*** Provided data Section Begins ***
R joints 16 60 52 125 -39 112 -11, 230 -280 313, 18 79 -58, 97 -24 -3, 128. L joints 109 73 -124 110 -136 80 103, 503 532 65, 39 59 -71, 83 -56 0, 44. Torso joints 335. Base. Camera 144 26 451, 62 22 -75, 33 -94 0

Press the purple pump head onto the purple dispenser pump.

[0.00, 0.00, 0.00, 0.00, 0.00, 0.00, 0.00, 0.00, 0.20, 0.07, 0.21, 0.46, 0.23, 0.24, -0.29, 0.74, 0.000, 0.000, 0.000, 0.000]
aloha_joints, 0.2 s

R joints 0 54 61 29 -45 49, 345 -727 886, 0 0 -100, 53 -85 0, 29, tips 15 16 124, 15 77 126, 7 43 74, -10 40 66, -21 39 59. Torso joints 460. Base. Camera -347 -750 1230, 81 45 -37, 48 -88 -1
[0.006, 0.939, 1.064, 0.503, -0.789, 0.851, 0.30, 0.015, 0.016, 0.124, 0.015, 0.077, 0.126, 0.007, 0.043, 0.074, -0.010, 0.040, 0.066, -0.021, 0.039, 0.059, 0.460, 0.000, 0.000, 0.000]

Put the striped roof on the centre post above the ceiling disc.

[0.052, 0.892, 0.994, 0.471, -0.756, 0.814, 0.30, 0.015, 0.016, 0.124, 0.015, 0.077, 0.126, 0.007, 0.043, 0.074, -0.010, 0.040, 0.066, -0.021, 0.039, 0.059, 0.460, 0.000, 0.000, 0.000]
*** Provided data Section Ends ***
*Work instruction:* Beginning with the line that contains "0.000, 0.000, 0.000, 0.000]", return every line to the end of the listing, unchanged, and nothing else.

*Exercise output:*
[0.00, 0.00, 0.00, 0.00, 0.00, 0.00, 0.00, 0.00, 0.20, 0.07, 0.21, 0.46, 0.23, 0.24, -0.29, 0.74, 0.000, 0.000, 0.000, 0.000]
aloha_joints, 0.2 s

R joints 0 54 61 29 -45 49, 345 -727 886, 0 0 -100, 53 -85 0, 29, tips 15 16 124, 15 77 126, 7 43 74, -10 40 66, -21 39 59. Torso joints 460. Base. Camera -347 -750 1230, 81 45 -37, 48 -88 -1
[0.006, 0.939, 1.064, 0.503, -0.789, 0.851, 0.30, 0.015, 0.016, 0.124, 0.015, 0.077, 0.126, 0.007, 0.043, 0.074, -0.010, 0.040, 0.066, -0.021, 0.039, 0.059, 0.460, 0.000, 0.000, 0.000]

Put the striped roof on the centre post above the ceiling disc.

[0.052, 0.892, 0.994, 0.471, -0.756, 0.814, 0.30, 0.015, 0.016, 0.124, 0.015, 0.077, 0.126, 0.007, 0.043, 0.074, -0.010, 0.040, 0.066, -0.021, 0.039, 0.059, 0.460, 0.000, 0.000, 0.000]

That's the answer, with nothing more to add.